The helper functional unit sends a plurality of read/write requests
to a helper register file switch and then the helper register file
uses the helper thread ID and sends the read/write requests to a
helper register file. An accelerating register unit receives the
micro-VLIW instruction from the second front-end module and sends a
plurality of read/write requests to an accelerating register file
switch. In one embodiment, the accelerating register unit uses the
partial mapping mechanism to sends the read/write requests to two
of the accelerating register files.
[0020] It is to be understood that both the foregoing general
description and the following detailed description are by examples,
and are intended to provide further explanation of the invention as
claimed.
BRIEF DESCRIPTION OF THE DRAWINGS
[0021] The accompanying drawings are included to provide a further
understanding of the invention, and are incorporated in and
constitute a part of this specification. The drawings illustrate
embodiments of the invention and, together with the description,
serve to explain the principles of the invention. In the
drawings,
[0022] FIG. 1 is a schematic diagram of one embodiment of a
cooperative multithreading architecture.
[0023] FIG. 2 is the flowchart of creating a helper thread.
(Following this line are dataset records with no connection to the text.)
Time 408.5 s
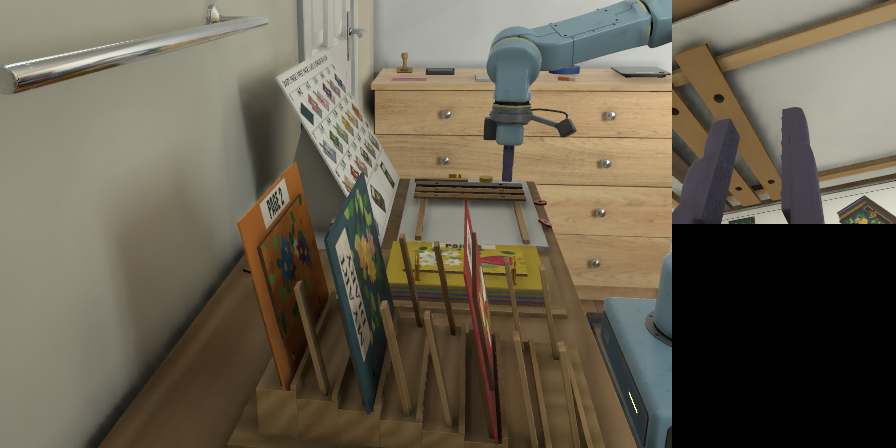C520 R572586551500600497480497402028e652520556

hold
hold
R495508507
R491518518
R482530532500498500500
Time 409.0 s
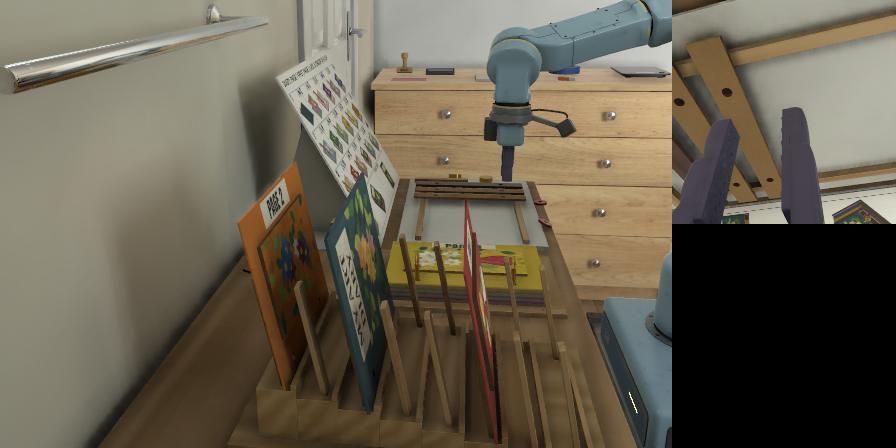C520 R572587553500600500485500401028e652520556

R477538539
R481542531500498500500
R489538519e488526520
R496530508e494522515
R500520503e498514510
[0024] FIG. 3 shows an example of the helper thread creation
function.
[0025] FIG. 4 shows an example of the check thread function.
[0026] FIG. 5 is a schematic diagram of one embodiment of the
second front-end module.
[0027] FIG. 6 is a schematic diagram of one embodiment of the
dispatcher of the second front-end module.
[0028] FIG. 7A-7D are schematic diagrams of one embodiment of the
partial mapping mechanism.
[0029] FIG. 8 is a schematic diagram of one embodiment of the
software module.
[0030] FIG. 9 is a flowchart of one embodiment of the main thread
program flow.
[0031] FIG. 10 is a flowchart of one embodiment of the helper
thread program flow.
[0032] FIG. 11 illustrates the embodiment of the overall program
flow.
DESCRIPTION OF THE PREFERRED EMBODIMENTS
[0033] FIG. 1 is a schematic diagram of a cooperative
multithreading architecture 100 with which the present invention
may be implemented. The cooperative multithreading architecture 100
includes a first cluster 102 and a second cluster 104, wherein a
main thread goes through the first cluster 102 and a helper thread
goes through the second cluster 104.
[0034] The first cluster 102 is capable of controlling and carrying
out routine computations. The first cluster 102 includes a first
front-end module 110 and a main control data path 132, wherein the
main control data path 132 includes a plurality of functional units
112 and a plurality of register files 114. The first front-end
module 110 may use Reduced Instruction Set Computing (RISC)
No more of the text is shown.